4.0 Frame Engine Description
The Frame Engine is the heart of the MDS213. It coordinates all data movements, ensuring fair allocation of the
memory bandwidth and the XPipe bandwidth.
When frame data is received from a MAC port, it is temporarily stored in the MAC Rx FIFO until the Frame Engine
moves it to the chip's external memory one granule (128-byte-or-less fragment of frame data) at a time. The Frame
Engine then issues the Search Engine a switching request that includes the source MAC address, the destination
MAC address, and the VLAN tag. After the Search Engine has resolved the address, it transfers the information
back to the Frame Engine via a switching response that includes the destination port and frame type (e.g. unicast or
multicast).
When the destination port is idle, the frame data is fetched from the memory and is written to the destination port's
MAC Tx FIFO. However, when the destination port is busy transmitting another frame, the Frame Engine writes a
transmission job that includes a frame handle for future identification. These transmission jobs are stored in the
destination port's transmission scheduling queues (TxQ). There are four TxQs per port, one for each priority class.
When the destination port is ready, the Frame Engine selects the head-of-line job from a TxQ. The frame, specified
by the job, will be fetched from the memory and will be written to the MAC TxFIFO.
For unicast frames, if the destination device is local (i.e., the destination port is located in the same device), the
Frame Engine writes a job into the destination port's transmission scheduling queue (TxQ). The Transmit DMA
(TxDMA) moves the frame data to the MAC Tx FIFO once the frame's transmission job is selected for transmission.

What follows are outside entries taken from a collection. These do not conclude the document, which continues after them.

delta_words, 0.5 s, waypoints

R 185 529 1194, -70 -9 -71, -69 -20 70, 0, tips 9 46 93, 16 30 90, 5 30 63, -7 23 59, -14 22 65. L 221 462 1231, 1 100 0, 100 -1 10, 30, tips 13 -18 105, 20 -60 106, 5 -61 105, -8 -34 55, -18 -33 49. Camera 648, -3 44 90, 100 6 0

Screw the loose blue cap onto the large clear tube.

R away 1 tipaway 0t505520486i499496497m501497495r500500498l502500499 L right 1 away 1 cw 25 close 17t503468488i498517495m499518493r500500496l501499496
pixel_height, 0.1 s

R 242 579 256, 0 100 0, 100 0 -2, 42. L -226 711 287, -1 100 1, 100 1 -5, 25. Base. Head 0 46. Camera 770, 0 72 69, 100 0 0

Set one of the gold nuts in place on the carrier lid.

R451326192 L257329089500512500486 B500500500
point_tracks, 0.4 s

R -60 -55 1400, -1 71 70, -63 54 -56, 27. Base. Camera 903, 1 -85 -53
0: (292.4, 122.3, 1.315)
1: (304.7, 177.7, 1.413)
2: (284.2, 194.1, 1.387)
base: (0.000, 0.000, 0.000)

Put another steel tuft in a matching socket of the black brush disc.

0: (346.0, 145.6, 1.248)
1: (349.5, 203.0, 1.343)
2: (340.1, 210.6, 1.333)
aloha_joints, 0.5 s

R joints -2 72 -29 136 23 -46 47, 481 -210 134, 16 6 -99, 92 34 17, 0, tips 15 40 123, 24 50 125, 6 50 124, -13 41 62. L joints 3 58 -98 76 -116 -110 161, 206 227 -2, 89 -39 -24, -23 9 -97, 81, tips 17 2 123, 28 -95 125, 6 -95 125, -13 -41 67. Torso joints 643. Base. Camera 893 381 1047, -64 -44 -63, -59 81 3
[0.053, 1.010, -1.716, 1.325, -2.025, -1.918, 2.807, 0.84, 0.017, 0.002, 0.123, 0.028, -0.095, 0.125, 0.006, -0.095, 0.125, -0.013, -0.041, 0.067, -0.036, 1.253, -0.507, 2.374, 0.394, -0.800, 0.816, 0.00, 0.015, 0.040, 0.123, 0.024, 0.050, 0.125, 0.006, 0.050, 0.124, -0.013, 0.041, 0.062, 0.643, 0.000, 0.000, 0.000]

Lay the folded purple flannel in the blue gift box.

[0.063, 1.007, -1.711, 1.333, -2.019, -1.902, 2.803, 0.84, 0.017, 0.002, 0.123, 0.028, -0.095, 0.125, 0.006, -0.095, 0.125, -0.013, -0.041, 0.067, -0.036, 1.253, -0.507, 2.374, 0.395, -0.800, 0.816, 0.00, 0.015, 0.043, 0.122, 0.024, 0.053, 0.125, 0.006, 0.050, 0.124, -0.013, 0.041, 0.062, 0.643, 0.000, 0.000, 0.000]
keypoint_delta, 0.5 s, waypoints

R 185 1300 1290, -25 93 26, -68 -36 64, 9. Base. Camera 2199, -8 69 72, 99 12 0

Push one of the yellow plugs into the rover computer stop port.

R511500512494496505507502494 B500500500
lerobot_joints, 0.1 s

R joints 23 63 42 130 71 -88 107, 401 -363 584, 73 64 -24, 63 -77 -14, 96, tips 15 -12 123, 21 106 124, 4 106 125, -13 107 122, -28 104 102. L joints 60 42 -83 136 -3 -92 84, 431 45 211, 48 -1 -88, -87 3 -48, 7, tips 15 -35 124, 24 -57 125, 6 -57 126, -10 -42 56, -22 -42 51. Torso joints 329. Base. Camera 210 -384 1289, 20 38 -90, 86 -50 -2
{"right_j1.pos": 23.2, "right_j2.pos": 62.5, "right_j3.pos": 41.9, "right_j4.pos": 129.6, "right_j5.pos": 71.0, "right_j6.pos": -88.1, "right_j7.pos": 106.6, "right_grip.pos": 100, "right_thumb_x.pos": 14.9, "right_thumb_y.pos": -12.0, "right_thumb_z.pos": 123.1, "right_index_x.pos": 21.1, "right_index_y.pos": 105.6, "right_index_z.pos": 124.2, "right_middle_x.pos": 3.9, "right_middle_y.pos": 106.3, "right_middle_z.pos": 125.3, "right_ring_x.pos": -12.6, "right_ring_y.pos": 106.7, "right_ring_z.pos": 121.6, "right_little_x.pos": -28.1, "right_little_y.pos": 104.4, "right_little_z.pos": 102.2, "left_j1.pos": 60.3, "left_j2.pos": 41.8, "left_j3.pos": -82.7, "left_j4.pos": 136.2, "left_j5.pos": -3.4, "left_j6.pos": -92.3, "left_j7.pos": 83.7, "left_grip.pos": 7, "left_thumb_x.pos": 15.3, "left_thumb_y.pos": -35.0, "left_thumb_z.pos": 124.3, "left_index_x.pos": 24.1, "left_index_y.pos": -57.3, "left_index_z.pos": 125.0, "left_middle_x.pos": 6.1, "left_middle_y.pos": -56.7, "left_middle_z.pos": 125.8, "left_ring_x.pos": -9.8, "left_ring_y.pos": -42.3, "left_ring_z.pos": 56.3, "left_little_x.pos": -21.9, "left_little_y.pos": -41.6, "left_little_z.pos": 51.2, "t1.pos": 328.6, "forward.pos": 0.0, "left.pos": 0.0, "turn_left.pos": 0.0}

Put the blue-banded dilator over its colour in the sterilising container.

If the destination device is remote (i.e., the destination port is located on another device, and can only be reached
through the XPipe), all signaling between the two devices are sent as XPipe messages. The Frame Engine sends a
scheduling request message via the XPipe to the destination port. This message asks the remote Frame Engine to
write a job into the destination port's TxQ. When that job is selected, the remote Frame Engine sends a data
request message via the XPipe to the local Frame Engine. Reception of a data request message triggers the
forwarding engine module to forward the frame data to the destination port, one granule at a time through the XPipe
until the end of file (EOF) safely arrives at the remote port's MAC TxFIFO.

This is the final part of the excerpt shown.